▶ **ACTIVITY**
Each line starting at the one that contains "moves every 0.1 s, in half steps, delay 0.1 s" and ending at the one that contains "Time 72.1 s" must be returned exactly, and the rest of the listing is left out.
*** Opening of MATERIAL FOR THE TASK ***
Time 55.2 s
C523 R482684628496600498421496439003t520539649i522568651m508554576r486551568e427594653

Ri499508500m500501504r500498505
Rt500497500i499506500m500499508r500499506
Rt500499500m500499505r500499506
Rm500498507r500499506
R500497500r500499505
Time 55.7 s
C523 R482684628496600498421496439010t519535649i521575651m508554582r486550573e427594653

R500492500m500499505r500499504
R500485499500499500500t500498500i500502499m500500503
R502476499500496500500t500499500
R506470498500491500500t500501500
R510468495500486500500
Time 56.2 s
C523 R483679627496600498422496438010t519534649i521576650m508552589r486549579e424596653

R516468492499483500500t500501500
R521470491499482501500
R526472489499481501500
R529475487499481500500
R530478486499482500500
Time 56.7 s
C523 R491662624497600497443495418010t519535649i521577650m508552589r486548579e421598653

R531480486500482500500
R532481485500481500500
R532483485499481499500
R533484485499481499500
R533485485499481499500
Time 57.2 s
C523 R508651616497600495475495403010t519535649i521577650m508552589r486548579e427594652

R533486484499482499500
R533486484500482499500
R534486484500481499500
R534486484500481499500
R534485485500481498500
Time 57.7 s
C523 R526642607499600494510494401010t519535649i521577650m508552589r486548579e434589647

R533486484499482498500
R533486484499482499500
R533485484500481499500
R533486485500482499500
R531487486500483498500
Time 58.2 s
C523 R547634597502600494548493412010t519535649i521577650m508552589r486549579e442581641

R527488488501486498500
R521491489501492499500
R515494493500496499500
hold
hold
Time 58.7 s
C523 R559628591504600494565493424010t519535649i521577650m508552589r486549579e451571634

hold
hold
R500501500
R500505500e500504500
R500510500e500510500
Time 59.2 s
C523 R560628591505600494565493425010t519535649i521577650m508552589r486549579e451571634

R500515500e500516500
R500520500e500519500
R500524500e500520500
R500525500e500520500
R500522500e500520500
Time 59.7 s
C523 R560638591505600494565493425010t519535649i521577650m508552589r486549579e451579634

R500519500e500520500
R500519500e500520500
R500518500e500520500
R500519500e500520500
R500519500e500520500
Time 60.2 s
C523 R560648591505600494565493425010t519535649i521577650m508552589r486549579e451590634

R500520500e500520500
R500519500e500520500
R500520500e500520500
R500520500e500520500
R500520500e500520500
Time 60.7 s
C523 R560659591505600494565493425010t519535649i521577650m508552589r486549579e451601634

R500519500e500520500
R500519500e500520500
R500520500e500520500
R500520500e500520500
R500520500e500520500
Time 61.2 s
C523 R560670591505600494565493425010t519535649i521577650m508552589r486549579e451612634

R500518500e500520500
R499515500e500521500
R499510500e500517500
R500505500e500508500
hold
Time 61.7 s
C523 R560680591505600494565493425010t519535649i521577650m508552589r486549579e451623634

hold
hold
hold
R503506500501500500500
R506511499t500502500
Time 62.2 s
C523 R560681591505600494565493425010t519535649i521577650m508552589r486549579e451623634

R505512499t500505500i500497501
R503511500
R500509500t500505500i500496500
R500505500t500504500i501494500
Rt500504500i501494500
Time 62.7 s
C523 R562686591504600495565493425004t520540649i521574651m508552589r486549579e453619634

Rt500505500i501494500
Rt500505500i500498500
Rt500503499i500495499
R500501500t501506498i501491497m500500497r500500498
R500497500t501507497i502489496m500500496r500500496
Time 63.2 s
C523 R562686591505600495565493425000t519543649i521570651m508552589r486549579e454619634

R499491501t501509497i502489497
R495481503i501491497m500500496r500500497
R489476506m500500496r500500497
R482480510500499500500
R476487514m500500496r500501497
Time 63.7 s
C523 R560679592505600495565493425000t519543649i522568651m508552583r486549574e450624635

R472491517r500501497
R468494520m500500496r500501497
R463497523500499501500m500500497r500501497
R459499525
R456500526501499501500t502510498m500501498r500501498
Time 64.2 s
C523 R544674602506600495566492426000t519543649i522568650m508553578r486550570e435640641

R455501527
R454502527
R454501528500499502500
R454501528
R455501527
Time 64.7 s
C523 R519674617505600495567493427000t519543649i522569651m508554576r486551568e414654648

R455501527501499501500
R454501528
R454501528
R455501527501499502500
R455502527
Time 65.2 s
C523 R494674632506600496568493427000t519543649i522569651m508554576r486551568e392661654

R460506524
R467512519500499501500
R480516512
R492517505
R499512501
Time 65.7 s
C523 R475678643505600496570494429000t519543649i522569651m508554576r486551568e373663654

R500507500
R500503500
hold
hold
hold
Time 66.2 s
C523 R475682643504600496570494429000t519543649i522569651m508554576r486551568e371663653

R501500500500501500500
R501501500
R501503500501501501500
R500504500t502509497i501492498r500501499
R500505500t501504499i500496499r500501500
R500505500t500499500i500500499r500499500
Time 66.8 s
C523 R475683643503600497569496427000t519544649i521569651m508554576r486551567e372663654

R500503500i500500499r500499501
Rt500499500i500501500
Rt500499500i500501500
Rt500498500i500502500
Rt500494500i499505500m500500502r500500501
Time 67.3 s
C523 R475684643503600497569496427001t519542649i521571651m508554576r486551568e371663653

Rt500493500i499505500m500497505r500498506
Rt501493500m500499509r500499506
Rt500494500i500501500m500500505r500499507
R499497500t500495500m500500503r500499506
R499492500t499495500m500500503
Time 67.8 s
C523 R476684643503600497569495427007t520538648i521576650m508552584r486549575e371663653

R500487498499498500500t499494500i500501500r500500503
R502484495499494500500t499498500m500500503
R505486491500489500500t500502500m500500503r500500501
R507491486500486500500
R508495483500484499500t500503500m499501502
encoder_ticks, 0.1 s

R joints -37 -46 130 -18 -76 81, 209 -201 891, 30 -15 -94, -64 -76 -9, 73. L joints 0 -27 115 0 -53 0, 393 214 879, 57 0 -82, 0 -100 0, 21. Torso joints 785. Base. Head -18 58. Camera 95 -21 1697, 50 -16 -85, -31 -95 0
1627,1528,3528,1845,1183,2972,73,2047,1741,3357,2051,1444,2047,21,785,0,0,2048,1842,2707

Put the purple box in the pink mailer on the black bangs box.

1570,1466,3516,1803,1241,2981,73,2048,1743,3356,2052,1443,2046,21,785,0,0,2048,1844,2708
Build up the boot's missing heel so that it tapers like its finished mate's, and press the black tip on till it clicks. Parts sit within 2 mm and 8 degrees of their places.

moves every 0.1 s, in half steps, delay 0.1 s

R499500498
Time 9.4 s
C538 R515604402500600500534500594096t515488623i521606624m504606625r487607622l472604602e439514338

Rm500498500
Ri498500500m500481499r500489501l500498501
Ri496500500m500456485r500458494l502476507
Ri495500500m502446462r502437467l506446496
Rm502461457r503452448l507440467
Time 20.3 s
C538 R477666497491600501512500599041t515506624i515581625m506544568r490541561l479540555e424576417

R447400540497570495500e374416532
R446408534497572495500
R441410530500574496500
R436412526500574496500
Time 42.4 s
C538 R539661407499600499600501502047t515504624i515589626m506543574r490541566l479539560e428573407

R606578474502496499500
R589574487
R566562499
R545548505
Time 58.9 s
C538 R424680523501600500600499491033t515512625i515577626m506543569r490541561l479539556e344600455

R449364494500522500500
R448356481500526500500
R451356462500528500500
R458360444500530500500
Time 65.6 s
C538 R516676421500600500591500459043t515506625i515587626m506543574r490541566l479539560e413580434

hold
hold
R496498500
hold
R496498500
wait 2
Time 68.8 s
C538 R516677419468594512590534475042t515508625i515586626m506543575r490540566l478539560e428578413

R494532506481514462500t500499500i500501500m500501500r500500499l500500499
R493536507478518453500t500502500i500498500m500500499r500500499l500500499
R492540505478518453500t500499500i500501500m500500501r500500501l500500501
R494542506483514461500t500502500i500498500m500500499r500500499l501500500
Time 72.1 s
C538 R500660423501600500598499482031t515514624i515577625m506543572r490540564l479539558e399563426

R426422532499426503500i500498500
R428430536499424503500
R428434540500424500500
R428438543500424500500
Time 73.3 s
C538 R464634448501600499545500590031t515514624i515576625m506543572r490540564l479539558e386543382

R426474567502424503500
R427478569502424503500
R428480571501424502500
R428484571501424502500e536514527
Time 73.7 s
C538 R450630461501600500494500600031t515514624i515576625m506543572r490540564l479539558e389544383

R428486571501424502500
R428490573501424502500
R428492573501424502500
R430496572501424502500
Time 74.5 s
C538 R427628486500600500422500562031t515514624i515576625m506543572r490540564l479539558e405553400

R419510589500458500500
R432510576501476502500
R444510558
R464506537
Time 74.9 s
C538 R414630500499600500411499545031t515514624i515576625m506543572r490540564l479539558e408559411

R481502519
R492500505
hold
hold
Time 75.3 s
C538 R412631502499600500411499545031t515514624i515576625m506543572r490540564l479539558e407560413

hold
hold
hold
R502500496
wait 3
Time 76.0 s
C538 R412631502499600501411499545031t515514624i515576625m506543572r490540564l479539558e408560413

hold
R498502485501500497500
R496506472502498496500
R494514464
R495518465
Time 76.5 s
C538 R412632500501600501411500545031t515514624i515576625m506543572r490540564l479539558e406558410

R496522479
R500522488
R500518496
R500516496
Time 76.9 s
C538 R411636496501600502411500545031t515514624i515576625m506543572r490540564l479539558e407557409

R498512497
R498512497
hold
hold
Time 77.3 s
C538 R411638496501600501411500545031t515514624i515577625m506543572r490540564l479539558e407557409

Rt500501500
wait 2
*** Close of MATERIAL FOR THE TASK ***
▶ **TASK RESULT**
moves every 0.1 s, in half steps, delay 0.1 s

R499500498
Time 9.4 s
C538 R515604402500600500534500594096t515488623i521606624m504606625r487607622l472604602e439514338

Rm500498500
Ri498500500m500481499r500489501l500498501
Ri496500500m500456485r500458494l502476507
Ri495500500m502446462r502437467l506446496
Rm502461457r503452448l507440467
Time 20.3 s
C538 R477666497491600501512500599041t515506624i515581625m506544568r490541561l479540555e424576417

R447400540497570495500e374416532
R446408534497572495500
R441410530500574496500
R436412526500574496500
Time 42.4 s
C538 R539661407499600499600501502047t515504624i515589626m506543574r490541566l479539560e428573407

R606578474502496499500
R589574487
R566562499
R545548505
Time 58.9 s
C538 R424680523501600500600499491033t515512625i515577626m506543569r490541561l479539556e344600455

R449364494500522500500
R448356481500526500500
R451356462500528500500
R458360444500530500500
Time 65.6 s
C538 R516676421500600500591500459043t515506625i515587626m506543574r490541566l479539560e413580434

hold
hold
R496498500
hold
R496498500
wait 2
Time 68.8 s
C538 R516677419468594512590534475042t515508625i515586626m506543575r490540566l478539560e428578413

R494532506481514462500t500499500i500501500m500501500r500500499l500500499
R493536507478518453500t500502500i500498500m500500499r500500499l500500499
R492540505478518453500t500499500i500501500m500500501r500500501l500500501
R494542506483514461500t500502500i500498500m500500499r500500499l501500500
Time 72.1 s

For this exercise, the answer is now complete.